It sounds like the NCSU guys are using the CPU as a prefetcher to speed up GPU kernel execution, not using the GPU to speed up normal CPU programs as the ExtremeTech article implies.
The CPU parses the GPU kernel and creates a prefetcher program that contains the load instructions of the GPU kernel. This prefetcher runs on the CPU, but slightly ahead of kernel execution on the GPU. This warms up the caches, so that when the GPU executes a load instruction, the data is already there.
Yes, you are right. In fact we don't have to infer this. The researchers state it directly in their abstract, "...a novel approach to utilize the CPU resource to facilitate the execution of GPGPU programs..."
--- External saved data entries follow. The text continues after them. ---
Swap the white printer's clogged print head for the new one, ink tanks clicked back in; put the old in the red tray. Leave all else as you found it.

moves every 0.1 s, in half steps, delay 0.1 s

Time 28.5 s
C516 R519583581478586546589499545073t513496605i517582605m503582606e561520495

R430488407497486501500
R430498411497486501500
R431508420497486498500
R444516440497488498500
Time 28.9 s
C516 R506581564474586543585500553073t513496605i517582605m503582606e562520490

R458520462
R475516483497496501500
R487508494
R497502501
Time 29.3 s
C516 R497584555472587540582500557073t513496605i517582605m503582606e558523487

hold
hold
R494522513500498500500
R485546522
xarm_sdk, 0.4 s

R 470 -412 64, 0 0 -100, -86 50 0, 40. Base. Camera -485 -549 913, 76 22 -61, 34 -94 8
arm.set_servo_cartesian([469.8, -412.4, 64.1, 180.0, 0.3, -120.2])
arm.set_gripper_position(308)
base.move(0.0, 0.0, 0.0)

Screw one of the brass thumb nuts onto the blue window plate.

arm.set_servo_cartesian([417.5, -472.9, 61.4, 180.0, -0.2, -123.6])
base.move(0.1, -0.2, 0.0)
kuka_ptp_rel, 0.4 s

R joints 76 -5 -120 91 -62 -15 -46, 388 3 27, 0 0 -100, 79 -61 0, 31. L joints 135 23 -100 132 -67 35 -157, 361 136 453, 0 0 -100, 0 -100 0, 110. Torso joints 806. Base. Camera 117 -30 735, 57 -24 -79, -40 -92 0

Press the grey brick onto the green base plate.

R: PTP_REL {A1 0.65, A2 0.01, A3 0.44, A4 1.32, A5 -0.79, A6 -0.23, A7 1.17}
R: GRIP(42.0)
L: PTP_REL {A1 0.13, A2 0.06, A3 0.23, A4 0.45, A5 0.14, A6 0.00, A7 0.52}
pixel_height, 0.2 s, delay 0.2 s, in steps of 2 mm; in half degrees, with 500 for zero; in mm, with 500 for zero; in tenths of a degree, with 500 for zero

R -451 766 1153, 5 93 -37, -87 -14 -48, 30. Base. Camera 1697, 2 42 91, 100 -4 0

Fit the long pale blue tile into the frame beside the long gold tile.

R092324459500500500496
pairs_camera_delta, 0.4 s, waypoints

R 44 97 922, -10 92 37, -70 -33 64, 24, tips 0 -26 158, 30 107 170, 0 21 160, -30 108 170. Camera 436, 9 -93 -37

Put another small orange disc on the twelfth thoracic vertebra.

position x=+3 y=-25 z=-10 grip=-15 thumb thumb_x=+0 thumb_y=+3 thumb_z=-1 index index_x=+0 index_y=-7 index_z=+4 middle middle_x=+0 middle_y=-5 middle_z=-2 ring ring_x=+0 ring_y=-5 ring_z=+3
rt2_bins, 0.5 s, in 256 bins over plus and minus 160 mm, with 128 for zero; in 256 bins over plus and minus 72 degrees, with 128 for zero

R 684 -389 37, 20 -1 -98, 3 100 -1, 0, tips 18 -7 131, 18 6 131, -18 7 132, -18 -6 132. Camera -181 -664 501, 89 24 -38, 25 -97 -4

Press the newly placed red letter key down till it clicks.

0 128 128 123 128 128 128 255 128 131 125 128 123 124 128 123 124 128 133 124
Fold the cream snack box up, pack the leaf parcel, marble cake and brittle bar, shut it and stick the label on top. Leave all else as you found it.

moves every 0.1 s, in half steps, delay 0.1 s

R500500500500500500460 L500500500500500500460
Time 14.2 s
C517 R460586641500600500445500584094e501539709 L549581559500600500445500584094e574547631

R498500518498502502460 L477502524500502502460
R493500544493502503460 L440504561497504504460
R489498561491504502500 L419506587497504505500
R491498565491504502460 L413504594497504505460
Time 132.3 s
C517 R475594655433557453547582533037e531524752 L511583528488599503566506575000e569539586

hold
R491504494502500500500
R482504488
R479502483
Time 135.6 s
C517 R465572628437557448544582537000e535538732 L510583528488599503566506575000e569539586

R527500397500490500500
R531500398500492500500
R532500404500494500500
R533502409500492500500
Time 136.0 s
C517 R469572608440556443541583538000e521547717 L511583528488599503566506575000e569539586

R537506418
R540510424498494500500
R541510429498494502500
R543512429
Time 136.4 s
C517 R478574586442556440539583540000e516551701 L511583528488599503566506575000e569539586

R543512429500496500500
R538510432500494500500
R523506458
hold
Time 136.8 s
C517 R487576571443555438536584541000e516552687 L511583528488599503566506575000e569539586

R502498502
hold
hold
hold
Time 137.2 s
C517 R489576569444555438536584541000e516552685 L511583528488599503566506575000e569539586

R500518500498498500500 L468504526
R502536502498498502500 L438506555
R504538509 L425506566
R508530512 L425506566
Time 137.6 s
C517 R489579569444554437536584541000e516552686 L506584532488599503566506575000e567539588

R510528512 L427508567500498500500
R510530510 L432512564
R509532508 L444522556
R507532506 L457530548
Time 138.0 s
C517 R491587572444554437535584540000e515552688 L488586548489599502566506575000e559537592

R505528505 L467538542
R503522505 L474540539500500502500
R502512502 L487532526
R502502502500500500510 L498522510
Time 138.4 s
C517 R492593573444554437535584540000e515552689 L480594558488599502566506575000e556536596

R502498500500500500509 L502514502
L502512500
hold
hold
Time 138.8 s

It sounds like the NCSU guys are using the CPU as a prefetcher to speed up GPU kernel execution, not using the GPU to speed up normal CPU programs as the ExtremeTech article implies.
The article says the same thing you are -- that the CPU is used as a prefetcher for the GPU; read the 3rd paragraph:
To achieve the 20% boost, the researchers reduce the CPU to a fetch/decode unit, and the GPU becomes the primary computation unit. This works out well because CPUs are generally very strong at fetching data from memory, and GPUs are essentially just monstrous floating point units. In practice, this means the CPU is focused on working out what data the GPU needs (pre-fetching), the GPU’s pipes stay full, and a 20% performance boost arises.
This is only tangentially related, but with a title like that I was expecting a brainless regurgitation of a press release, or some kind of extrapolation from a paper that wasn't claiming that meaning at all.
Instead, I see a news article with a clear description, caveats and constraints clearly listed, and a portion of how this relates to the parent company. It's a shame that I find this surprising.
The fact that it's only a 20% increase makes it sound promising. Normally press releases will boast about "100x" increases in speed when they switch to using the GPU. And you can get that sort of increase for highly parallel tasks with low memory pressure. BitCoin mining, for example. But the low 20% speedup implies that they're doing this for general purpose computing.
That's hilarious. Using a whole CPU for prefetching data because of poor shared bus performance for both the CPUs and GPUs (?!). Instead of such crazy "software solution", I would rather prefer to use a portion of its L2 or L3 cache size (e.g. 1MB for a 3MB L2/L3 cache) for the GPU itself, and reduce the bus saturation with DMA transfers (e.g. just like the SPE units of the Cell CPU work).
However, what they did was demonstrate a novel way of making use of two different processing cores that exist on the chip (namely using both the CPU and an integrated GPU) to improve the performance of their benchmark - which certainly is both interesting and news.
Of course, a proof of concept is a long long way from it being of practical benefit!
A very, very long way, I would guess. A 20% performance gain is nice, but having to power a GPU to get it is not. I would expect that adding a second CPU instead of that GPU almost always will give you more than that 20% performsnce and less heat, for less money.
It depends on the application. If the application, as the article puts it, "pushes polygons around", then I imagine the APU concept may have the advantage.
Though, as previously noted, this APU concept is highly dependent on tailored software (compilers, etc.) and AMD has been banking their strategy on the fact that these critical pieces will take advantage of the APU.
I think the NCSU research (co-sponsored by AMD) is a move in the right direction for determining whether these APUs are an effective solution when compared to the multi-CPU architectures.
GPUs are pretty tailored and aren't really good for general purpose computing. Branching and cache coherency are much easier in the CPU compared to the GPU. I doubt that any of the advertised gains would be realized by normal users.
I hope this has something to do with HSAIL virtual ISA.
For example general purpose code in C compiled to HSAIL and then CPU makes intelligent decisions which parts of code to JIT-compile to CPU and which to GPU ...
Hopefully we can get this into drivers sooner than later. AMD has already been working with Microsoft to get a large performance gain out of BullDozer chips in Windows 8 simply by the way threads are prioritized.
The CPU parses the GPU kernel and creates a prefetcher program that contains the load instructions of the GPU kernel. This prefetcher runs on the CPU, but slightly ahead of kernel execution on the GPU. This warms up the caches, so that when the GPU executes a load instruction, the data is already there.